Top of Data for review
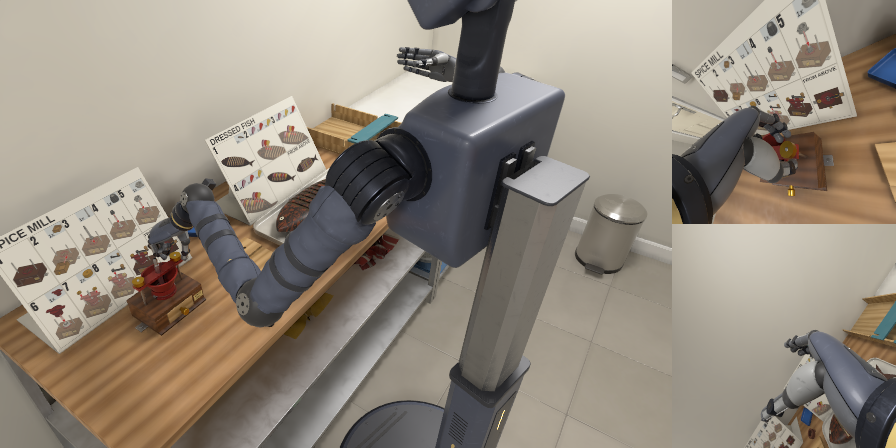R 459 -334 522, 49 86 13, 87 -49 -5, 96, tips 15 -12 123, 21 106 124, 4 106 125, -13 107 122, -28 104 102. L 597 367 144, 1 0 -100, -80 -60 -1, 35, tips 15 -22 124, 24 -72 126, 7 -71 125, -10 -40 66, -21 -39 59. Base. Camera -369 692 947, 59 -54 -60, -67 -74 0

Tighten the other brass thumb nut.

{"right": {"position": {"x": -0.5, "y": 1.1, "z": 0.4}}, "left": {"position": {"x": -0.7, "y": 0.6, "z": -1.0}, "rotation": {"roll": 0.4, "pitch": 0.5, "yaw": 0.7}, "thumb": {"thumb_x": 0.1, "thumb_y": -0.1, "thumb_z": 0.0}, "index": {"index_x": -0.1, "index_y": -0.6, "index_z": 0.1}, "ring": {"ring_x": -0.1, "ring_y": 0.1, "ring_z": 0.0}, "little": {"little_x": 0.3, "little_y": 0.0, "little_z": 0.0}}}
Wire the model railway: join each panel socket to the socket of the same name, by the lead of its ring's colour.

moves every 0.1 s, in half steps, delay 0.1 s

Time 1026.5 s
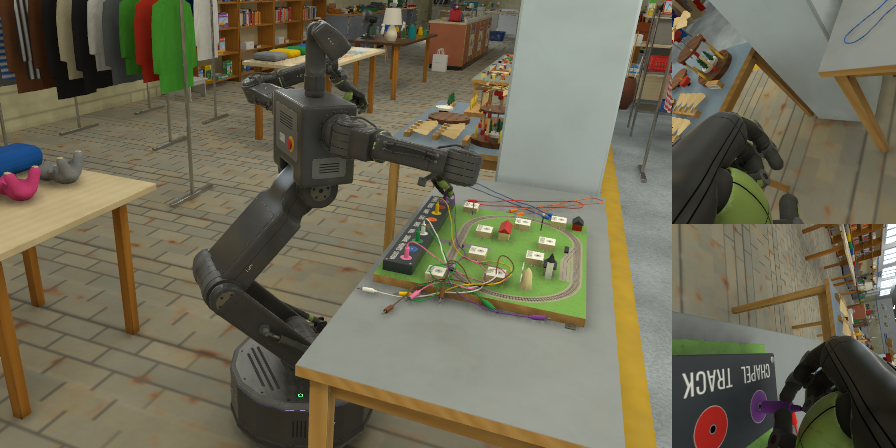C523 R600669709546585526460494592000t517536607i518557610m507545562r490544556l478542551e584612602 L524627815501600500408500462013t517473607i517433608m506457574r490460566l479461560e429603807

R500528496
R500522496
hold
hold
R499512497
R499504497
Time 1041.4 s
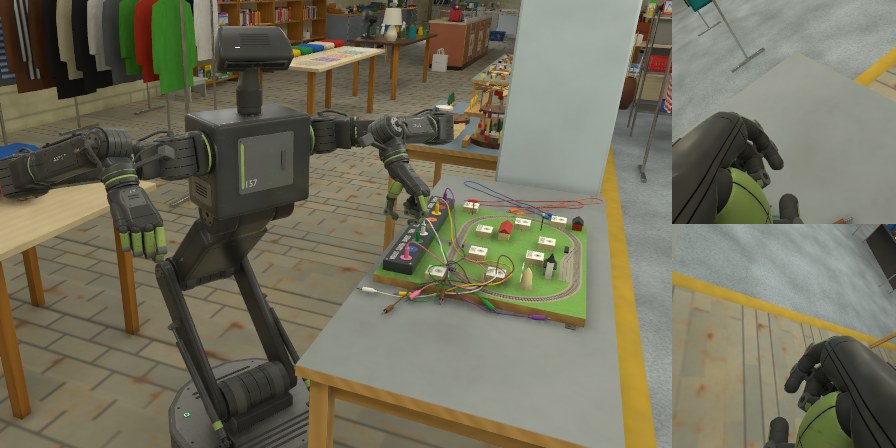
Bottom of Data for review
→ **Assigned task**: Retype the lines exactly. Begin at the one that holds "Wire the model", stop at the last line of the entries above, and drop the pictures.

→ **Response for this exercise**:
Wire the model railway: join each panel socket to the socket of the same name, by the lead of its ring's colour.

moves every 0.1 s, in half steps, delay 0.1 s

Time 1026.5 s
C523 R600669709546585526460494592000t517536607i518557610m507545562r490544556l478542551e584612602 L524627815501600500408500462013t517473607i517433608m506457574r490460566l479461560e429603807

R500528496
R500522496
hold
hold
R499512497
R499504497
Time 1041.4 s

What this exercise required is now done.